My Approach
If I were to pick three cornerstones on which I base teaching, they would be:
Curiosity: Until proven otherwise, I’m currently running with the notion that by and large, everyone can develop an advanced understanding of - or aptitude for - something if they are given the opportunity, their interest is genuine, and attention is there. I have seen enough people with supposed difficulties and disinterest in maths follow a thorough exploration of Fibonacci in nature to see this to hold some truth.
But interest and attention can disappear in subtle ways - from teaching that lacks relevance, to gaps in our understandings that grow, to the fear of being wrong, to a resistance to authority, to the idea that an aptitude for something is simply not in our nature.

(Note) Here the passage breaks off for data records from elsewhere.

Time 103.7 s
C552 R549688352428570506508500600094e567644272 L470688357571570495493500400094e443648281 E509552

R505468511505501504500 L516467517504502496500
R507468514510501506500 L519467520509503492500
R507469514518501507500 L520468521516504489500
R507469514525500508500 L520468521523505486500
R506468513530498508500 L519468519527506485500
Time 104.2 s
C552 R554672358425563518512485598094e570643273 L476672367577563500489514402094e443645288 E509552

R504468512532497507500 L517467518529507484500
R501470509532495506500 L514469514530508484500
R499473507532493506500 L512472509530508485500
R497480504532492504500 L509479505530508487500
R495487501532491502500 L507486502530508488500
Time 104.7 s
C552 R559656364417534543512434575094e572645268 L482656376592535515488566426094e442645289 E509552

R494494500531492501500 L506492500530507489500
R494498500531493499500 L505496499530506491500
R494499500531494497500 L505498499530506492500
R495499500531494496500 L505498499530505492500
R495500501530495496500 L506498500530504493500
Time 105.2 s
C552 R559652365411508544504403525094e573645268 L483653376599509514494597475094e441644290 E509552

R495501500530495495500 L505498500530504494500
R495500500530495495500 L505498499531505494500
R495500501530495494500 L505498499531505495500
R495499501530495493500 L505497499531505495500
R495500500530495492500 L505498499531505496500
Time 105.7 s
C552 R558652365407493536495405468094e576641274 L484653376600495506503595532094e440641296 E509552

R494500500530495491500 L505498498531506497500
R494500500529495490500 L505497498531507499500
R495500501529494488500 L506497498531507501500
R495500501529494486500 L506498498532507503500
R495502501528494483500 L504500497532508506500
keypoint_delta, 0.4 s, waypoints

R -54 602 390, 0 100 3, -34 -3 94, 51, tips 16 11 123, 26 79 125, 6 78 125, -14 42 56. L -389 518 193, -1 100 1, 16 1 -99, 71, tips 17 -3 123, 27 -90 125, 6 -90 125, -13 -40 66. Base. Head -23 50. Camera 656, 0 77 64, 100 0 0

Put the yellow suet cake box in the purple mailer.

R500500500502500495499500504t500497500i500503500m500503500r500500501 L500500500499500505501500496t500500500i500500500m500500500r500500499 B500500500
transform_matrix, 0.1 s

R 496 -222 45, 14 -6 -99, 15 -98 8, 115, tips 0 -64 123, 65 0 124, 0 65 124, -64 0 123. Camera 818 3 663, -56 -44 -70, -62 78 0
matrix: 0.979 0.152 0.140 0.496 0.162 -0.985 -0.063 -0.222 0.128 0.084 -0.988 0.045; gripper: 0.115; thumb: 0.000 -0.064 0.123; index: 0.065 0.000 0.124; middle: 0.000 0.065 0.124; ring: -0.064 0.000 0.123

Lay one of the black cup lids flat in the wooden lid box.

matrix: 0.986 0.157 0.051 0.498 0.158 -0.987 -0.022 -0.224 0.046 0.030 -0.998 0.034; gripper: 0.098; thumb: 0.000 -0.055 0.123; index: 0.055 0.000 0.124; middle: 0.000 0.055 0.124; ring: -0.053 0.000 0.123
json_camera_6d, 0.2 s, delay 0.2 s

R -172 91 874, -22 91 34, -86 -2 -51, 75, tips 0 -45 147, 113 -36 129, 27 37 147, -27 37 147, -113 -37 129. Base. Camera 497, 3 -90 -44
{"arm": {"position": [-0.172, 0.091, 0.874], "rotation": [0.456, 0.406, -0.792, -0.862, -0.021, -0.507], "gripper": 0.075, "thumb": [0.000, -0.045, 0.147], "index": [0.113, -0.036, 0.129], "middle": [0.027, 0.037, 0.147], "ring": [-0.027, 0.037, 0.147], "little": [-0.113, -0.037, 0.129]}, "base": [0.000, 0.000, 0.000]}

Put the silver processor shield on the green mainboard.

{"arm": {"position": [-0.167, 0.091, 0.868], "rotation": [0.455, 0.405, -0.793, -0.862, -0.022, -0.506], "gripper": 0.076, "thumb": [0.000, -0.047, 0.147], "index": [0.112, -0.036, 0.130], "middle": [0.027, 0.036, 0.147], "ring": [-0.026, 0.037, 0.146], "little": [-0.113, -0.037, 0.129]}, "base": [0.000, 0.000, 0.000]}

So fundamental to my approach is the facilitation of the curiosity of the student. Often this involves building around fun activities and practical real-life projects devised with the student, or with an understanding of what makes them tick. This could be anything from blackberry picking and cake baking; to design and craft projects like building a table; to a game of darts with the score counted on a DIY Roman abacus at one of my Curiosity Workshops.
Communal Exploration: It can be frustrating to find that a message isn’t getting across. The typical sentiment may be ‘You’re not listening to me’, with an implication that it is their responsibility to do so, and that you are being hard done by in some way.
In the Navajo language, such a situation wouldn’t be expressed in the same way. In Navajo, the verb takes center stage - what is happening, rather than who is doing it. Perhaps a translation would be a little closer to ‘Communication isn’t happening’. This is different to most modern languages which are based around the doer of the sentence (the subject) and what it’s being done to (the object).
I like this example as it highlights how there are different ways to paint a picture, but that the representation can carry great significance. Showing how different cultures represent things differently, and how these representations have changed over time, can be particularly revealing to people who are struggling to adapt to social norms and learning techniques.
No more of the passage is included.